Marcelina Zawadzka przez wiele lat pracowała w modelingu. Choć mogłoby się wydawać, że to praca lekka, łatwa i przyjemna, to niestety wiążę się ona z wieloma wyrzeczeniami. Wielokrotnie zmuszona była słuchać negatywnych opinii na temat swojego wyglądu, przez co nie potrafiła się z niego cieszyć. W najnowszym wywiadzie dla "Faktu" zdradziła, co było jej największym kompleksem.
Marcelina Zawadzka
W akceptacji swojego ciała Zawadzkiej z pewnością pomógł jej ukochany. Maxa Gloecknera modelka uważa za miłość swojego życia.
Kariera i życie prywatne Marceliny Zawadzkiej
W 2015 roku Zawadzkaq nawiązała współpracę z Telewizją Polską. Prowadziła takie programy jak "Pytanie na śniadanie", "Lajk" czy "The Voice of Poland". Wzięła także udział w "Tańcu z gwiazdami" i "Dance Dance Dance". Potem po głośniej aferze z oszustwami podatkowymi celebrytka odeszła z telewizji. Jednak nie na długo. Teraz można ją zobaczyć w roli gospodyni nowej produkcji Polsatu pt. "Farma".
Karierę Marceliny Zawadzkiej na bieżąco śledzą jej fani. Profil modelki na Instagramie obecnie obserwuje ponad 645 tys. użytkowników, z którymi pozostaje w nieustannym kontakcie. Pomimo tego nie należy do grona osób, które chętnie dzielą się kadrami ze swojego życia prywatnego. Jakiś czas temu zrobiła wyjątek i otworzyła się przed fanami. Celebrytka opublikowała zdjęcie ze swoim ukochanym, ujawniając tym samym, kto jest jej nowym wybrankiem.

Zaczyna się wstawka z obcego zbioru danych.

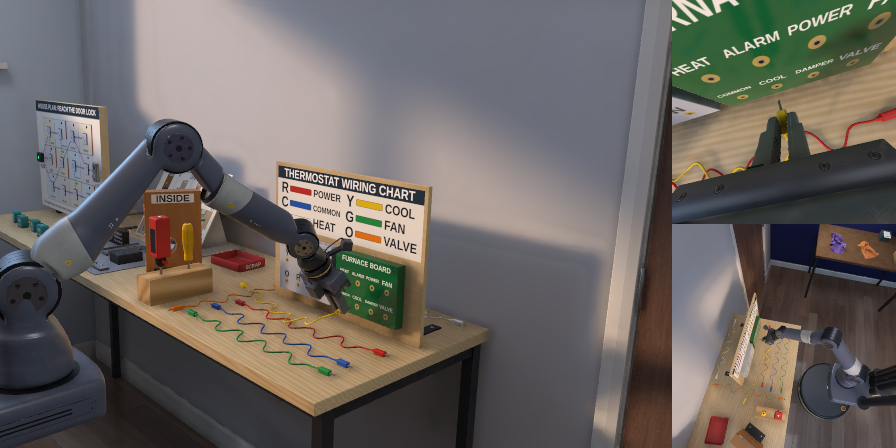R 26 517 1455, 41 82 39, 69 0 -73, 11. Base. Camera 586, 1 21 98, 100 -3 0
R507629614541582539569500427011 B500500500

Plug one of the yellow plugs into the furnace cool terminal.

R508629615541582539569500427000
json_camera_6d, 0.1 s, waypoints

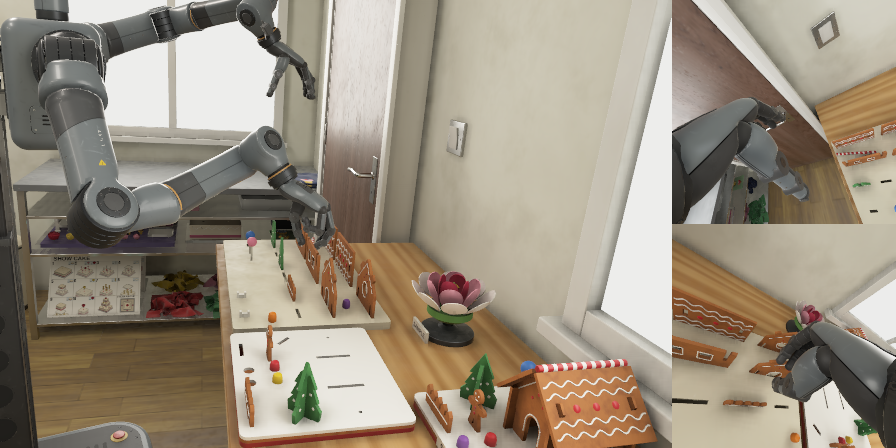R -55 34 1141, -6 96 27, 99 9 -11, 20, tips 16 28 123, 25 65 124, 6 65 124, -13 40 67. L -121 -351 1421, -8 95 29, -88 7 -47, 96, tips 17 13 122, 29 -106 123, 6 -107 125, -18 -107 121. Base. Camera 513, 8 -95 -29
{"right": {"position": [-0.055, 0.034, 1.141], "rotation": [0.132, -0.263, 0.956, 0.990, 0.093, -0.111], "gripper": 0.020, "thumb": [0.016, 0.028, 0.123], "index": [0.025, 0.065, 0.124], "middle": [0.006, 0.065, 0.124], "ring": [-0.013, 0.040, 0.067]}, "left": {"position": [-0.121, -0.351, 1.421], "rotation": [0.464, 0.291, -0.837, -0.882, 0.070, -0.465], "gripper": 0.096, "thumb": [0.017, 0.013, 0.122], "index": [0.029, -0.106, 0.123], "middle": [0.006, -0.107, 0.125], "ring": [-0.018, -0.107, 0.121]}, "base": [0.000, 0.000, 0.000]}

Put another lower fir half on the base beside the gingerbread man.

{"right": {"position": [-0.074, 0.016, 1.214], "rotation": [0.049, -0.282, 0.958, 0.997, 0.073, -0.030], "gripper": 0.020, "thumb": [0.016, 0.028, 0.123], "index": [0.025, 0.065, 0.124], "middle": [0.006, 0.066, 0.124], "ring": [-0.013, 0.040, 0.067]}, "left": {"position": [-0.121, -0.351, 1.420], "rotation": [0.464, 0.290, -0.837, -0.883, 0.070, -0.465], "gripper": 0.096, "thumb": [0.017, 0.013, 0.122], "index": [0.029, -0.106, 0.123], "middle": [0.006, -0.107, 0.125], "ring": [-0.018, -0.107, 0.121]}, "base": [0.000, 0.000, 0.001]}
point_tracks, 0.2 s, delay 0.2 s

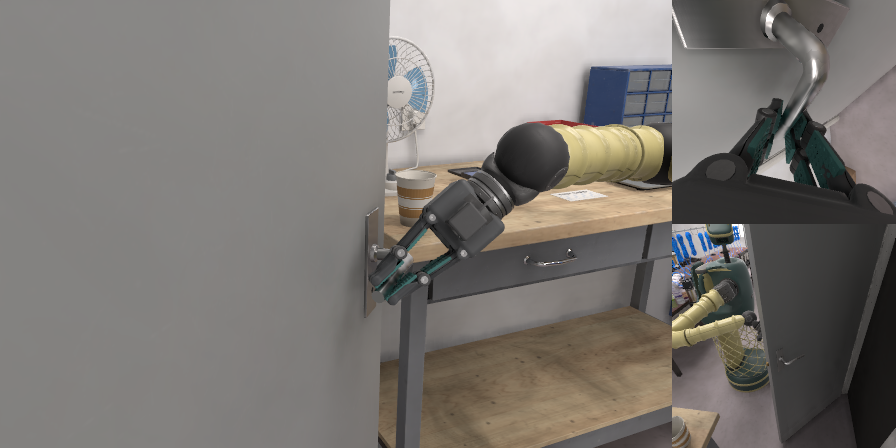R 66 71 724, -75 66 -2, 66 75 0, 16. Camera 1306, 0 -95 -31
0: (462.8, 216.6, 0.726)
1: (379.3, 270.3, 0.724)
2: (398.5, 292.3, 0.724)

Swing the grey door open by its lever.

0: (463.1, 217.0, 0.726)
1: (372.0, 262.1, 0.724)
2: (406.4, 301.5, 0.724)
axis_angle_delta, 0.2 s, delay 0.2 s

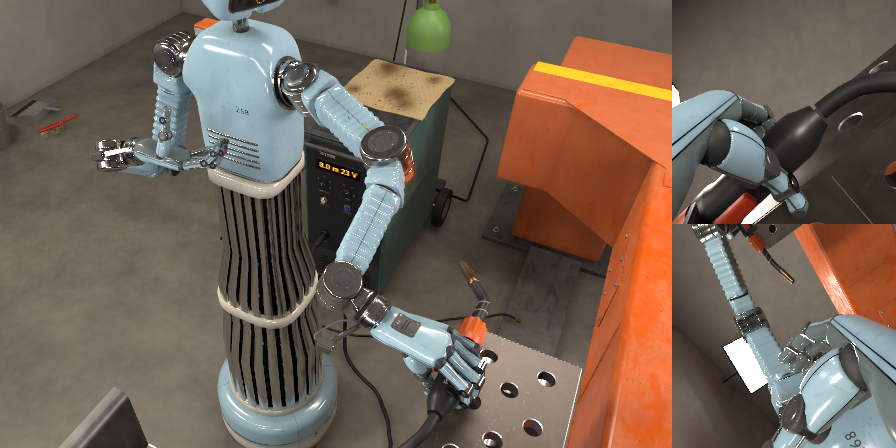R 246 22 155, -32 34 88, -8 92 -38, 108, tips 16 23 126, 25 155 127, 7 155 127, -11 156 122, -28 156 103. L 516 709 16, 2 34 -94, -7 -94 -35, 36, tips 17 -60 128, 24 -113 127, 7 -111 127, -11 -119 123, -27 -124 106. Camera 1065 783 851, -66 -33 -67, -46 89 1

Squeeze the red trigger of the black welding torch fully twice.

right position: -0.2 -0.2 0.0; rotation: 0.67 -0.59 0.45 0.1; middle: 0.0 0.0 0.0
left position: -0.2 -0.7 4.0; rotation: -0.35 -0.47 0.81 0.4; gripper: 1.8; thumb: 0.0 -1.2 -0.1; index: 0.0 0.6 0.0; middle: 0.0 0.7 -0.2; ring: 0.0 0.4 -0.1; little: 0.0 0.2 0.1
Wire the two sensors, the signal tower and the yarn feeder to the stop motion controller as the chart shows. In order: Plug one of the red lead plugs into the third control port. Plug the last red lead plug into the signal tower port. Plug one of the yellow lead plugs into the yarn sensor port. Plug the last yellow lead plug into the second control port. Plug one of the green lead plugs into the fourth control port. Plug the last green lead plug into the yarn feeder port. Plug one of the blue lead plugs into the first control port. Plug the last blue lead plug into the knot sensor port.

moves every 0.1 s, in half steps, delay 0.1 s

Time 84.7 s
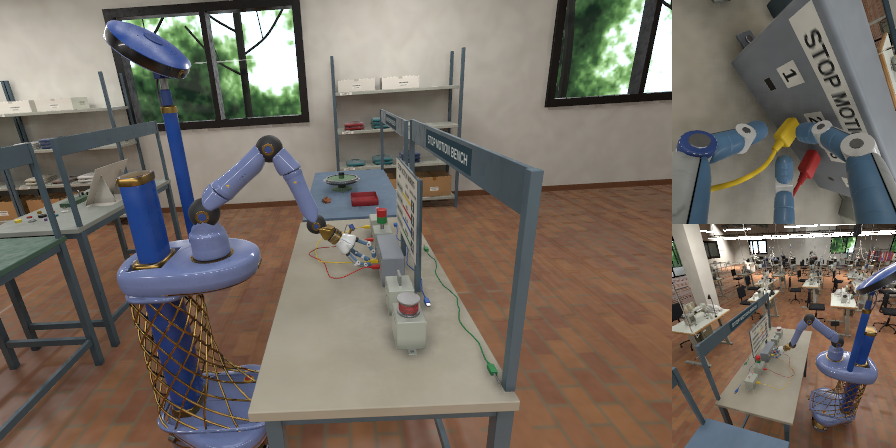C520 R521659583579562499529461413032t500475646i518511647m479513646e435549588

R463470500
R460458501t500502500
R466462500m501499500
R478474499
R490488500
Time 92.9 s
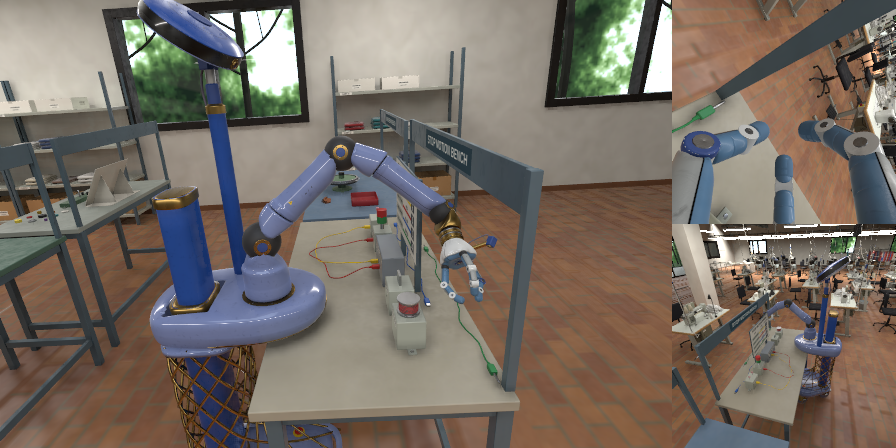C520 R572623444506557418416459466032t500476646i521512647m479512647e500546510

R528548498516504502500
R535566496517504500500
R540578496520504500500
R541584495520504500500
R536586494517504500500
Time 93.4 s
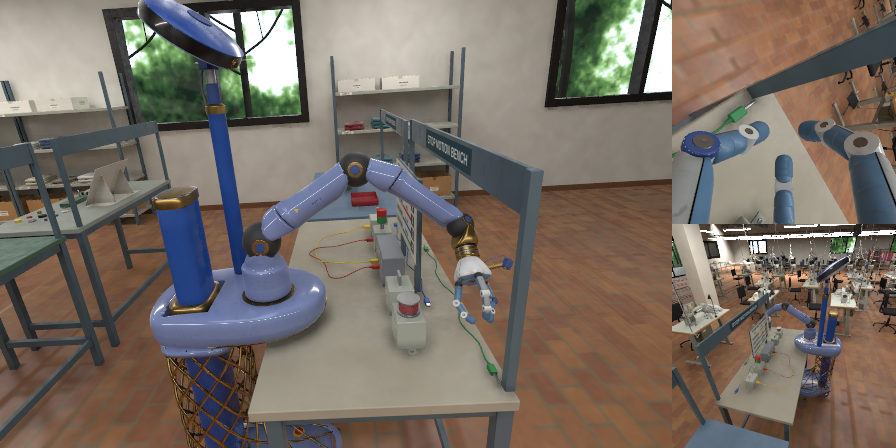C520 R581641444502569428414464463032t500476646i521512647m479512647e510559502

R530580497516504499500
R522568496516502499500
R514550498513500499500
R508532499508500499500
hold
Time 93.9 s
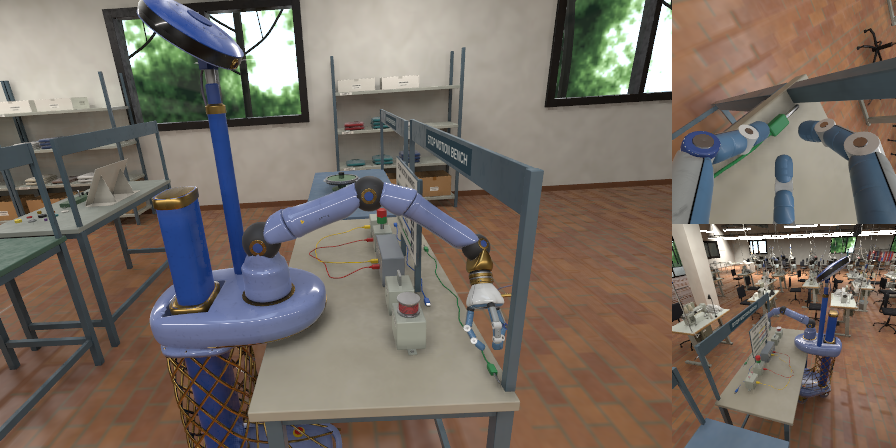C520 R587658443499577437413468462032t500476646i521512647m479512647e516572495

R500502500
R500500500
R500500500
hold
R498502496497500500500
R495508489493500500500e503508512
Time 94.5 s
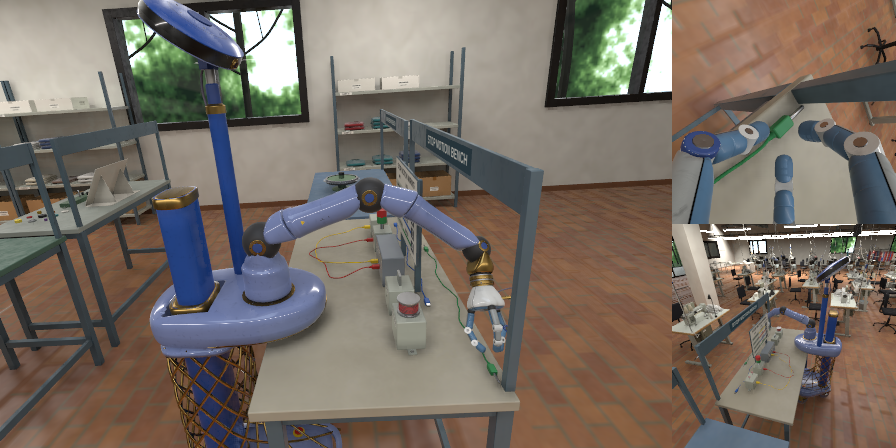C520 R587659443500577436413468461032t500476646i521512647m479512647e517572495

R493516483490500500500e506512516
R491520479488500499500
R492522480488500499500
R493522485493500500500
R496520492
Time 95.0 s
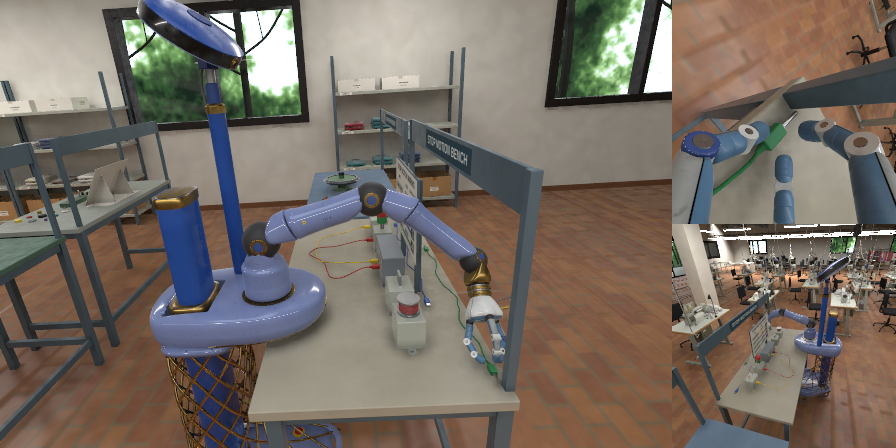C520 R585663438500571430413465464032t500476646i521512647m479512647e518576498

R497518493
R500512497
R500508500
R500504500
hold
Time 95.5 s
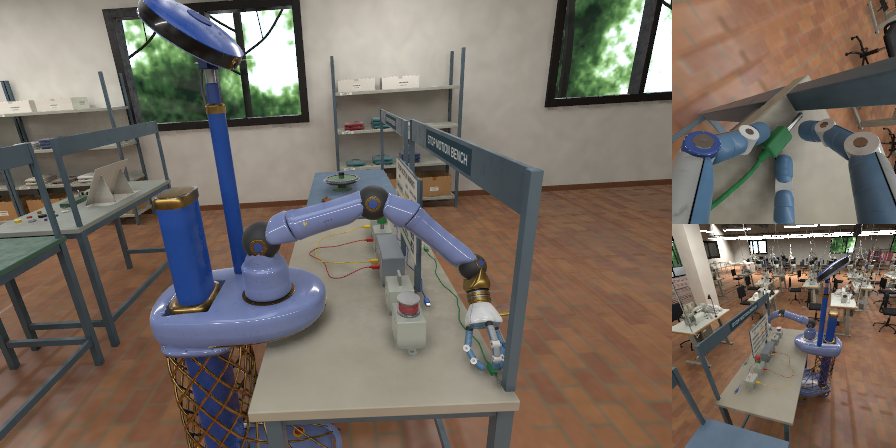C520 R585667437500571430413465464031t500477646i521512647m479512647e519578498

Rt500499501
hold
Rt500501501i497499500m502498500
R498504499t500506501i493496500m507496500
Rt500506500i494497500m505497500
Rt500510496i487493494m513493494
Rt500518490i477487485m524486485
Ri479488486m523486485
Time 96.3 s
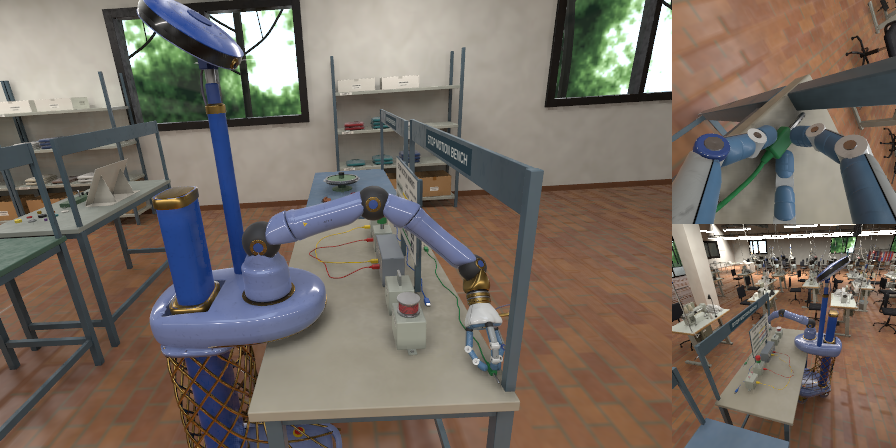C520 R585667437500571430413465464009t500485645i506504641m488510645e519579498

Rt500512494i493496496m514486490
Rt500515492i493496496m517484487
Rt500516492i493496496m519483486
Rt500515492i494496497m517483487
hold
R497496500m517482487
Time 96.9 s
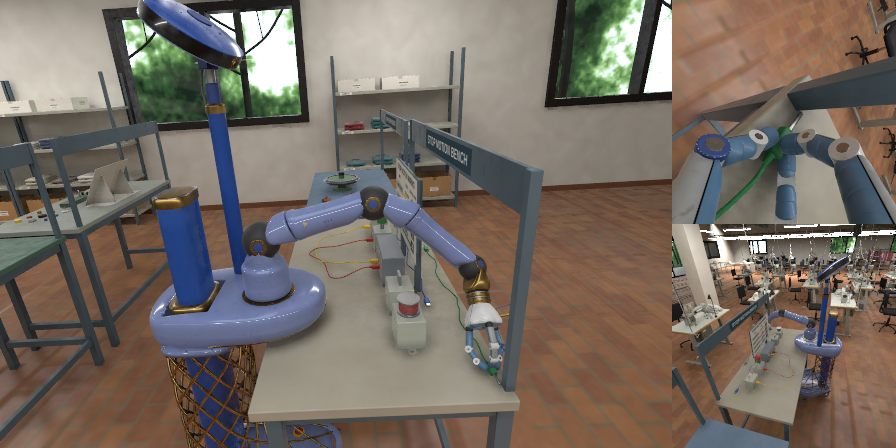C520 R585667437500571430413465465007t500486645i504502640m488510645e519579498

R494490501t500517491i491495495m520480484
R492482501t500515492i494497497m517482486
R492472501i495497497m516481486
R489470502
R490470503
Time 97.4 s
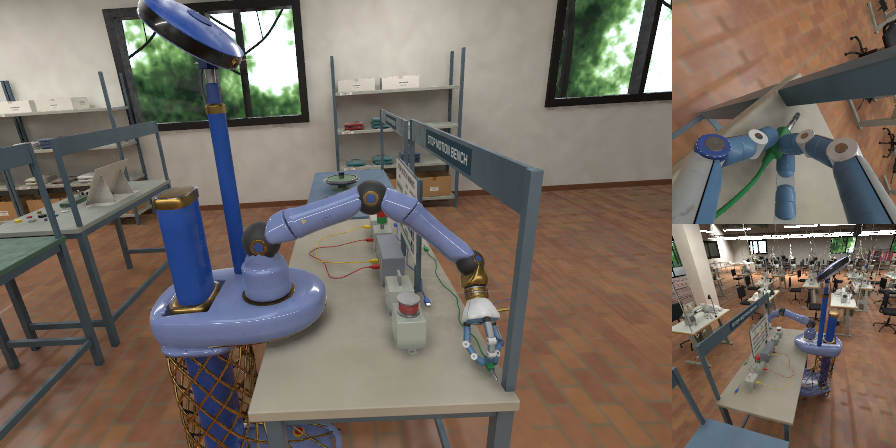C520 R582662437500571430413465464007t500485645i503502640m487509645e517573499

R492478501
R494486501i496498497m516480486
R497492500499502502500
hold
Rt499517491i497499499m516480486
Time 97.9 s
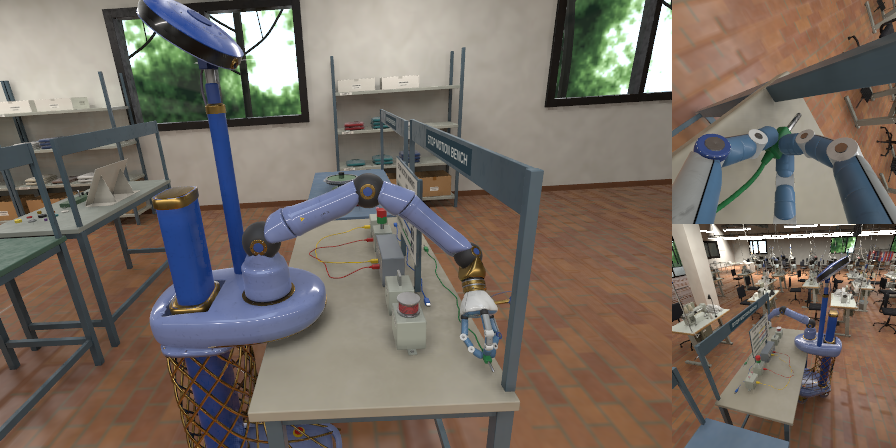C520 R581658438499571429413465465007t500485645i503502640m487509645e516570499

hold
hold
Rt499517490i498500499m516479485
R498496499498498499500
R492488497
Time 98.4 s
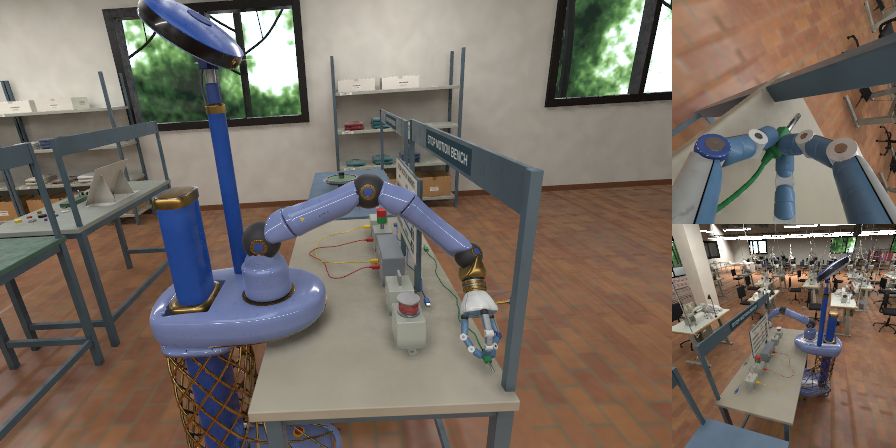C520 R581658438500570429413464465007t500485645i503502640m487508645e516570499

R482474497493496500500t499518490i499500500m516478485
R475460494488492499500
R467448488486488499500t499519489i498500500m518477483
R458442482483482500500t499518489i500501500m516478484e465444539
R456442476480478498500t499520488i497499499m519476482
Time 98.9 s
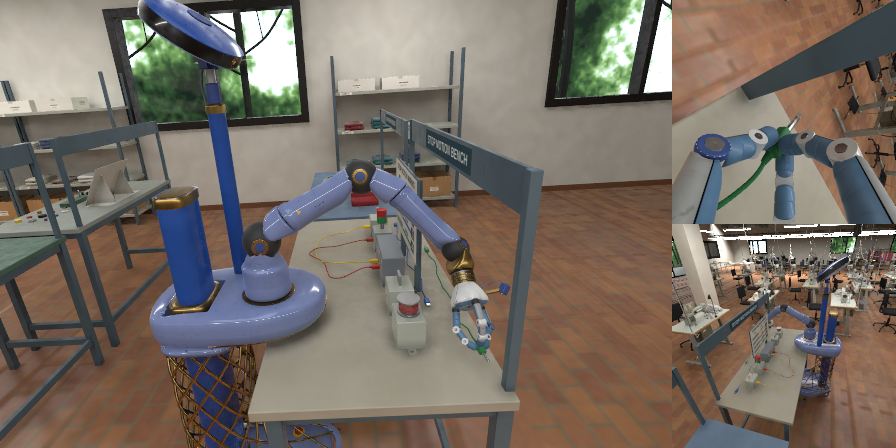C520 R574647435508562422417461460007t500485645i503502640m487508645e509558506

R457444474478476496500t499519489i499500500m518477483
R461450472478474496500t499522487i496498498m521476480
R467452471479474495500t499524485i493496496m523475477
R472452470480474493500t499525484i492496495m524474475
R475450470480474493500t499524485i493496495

"Wszystkiego najlepszego z okazji Dnia Chłopaka. W szczególności dla tego jedynego, najważniejszego i ulubionego. Cieszę się, że spotkałam Cię na mojej drodze" – napisała w opisie do serii zdjęć z Maxem Gloecknerem.
Partner Zawadzkiej jest niemieckim influencerem i przedsiębiorcą. Prowadzi firmę dystrybuującą urządzenia mobilne. Spełnia się także w roli dyrektora zarządzającego przedsiębiorstwem, które zajmuje się rynkiem nieruchomości w Tajlandii.